Quando si dice di una persona che è un “galantuomo”, si vuol rilevare quel grappolo di virtù umane che rendono positiva un’esistenza. Il beato cardinal John Henry Newman nel descrivere la qualifica di galantuomo diceva: «Essere galantuomo significa mostrare considerazione per gli altri, è l’equivalente di amare il prossimo come se stessi». Nella vita di ciascuno di noi abbiamo conosciuto persone, uomini e donne, meritevoli di questa definizione.

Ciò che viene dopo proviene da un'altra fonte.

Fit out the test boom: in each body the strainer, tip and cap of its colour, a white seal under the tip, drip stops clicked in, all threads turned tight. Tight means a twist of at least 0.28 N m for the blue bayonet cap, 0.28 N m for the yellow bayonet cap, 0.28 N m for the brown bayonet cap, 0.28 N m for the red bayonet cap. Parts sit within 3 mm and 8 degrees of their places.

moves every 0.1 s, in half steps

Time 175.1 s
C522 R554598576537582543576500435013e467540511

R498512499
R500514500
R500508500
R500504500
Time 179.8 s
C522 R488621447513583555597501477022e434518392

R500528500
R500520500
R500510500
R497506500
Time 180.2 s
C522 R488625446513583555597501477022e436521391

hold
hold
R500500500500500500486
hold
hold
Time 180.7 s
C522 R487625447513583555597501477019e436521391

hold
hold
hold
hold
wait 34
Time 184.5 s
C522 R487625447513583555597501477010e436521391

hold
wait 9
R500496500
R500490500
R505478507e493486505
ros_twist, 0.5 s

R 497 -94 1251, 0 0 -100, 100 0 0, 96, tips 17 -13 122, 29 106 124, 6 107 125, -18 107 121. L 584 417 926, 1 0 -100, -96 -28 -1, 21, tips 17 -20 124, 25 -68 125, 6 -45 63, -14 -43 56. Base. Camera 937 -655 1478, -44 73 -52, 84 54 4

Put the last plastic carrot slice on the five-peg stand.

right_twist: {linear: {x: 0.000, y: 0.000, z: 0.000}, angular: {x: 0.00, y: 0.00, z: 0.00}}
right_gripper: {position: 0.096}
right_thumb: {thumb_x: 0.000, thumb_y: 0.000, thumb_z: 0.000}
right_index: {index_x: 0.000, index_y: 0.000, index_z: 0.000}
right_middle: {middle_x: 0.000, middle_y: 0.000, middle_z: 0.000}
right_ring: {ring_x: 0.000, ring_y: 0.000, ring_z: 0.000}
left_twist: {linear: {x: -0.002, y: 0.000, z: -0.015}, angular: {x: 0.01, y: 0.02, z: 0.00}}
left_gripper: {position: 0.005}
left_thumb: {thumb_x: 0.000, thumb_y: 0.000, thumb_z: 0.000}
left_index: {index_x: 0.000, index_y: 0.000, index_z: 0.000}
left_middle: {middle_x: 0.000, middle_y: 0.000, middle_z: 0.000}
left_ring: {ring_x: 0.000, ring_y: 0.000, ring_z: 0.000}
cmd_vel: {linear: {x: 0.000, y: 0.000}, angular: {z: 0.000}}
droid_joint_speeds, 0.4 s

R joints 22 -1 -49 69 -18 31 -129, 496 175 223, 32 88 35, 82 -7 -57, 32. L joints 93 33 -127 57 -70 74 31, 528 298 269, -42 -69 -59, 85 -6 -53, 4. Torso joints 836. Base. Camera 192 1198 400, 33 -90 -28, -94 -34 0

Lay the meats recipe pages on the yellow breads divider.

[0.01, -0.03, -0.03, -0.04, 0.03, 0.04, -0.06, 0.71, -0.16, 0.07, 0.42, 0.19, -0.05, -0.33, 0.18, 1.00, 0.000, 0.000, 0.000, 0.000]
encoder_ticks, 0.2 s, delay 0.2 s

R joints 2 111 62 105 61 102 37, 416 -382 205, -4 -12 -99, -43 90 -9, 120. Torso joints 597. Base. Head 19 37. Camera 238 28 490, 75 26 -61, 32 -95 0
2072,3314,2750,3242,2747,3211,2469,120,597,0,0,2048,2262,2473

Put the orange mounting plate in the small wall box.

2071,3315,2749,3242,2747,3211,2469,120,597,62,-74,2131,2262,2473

Un plebiscito per quest’attestazione, con certezza lo possiamo attribuire a don Vincenzo Savio, vescovo di Belluno-Feltre il 31 marzo 2004 all’età di cinquantanove anni. La sua giovane età, ma, soprattutto, la testimonianza del suo entusiasta zelo apostolico hanno promosso un coro di simpatia nei pochi anni in cui è stato vescovo nella diocesi Belluno-Feltre. Perché ne scriviamo? Perché don Vincenzo, come si faceva chiamare anche da vescovo, nelle ultime settimane della sua malattia mortale ha voluto che la porta dell’arcivescovado fosse aperta così che i suoi diocesani potessero dargli un “Addio”, così, “consegnarlo a Dio”, al momento della sua morte. Ci fu una grande partecipazione alle vicende della sua salute, soprattutto, per benefica e incoraggiante prospettiva pastorale che aveva suscitato nei tre anni della sua missione episcopale.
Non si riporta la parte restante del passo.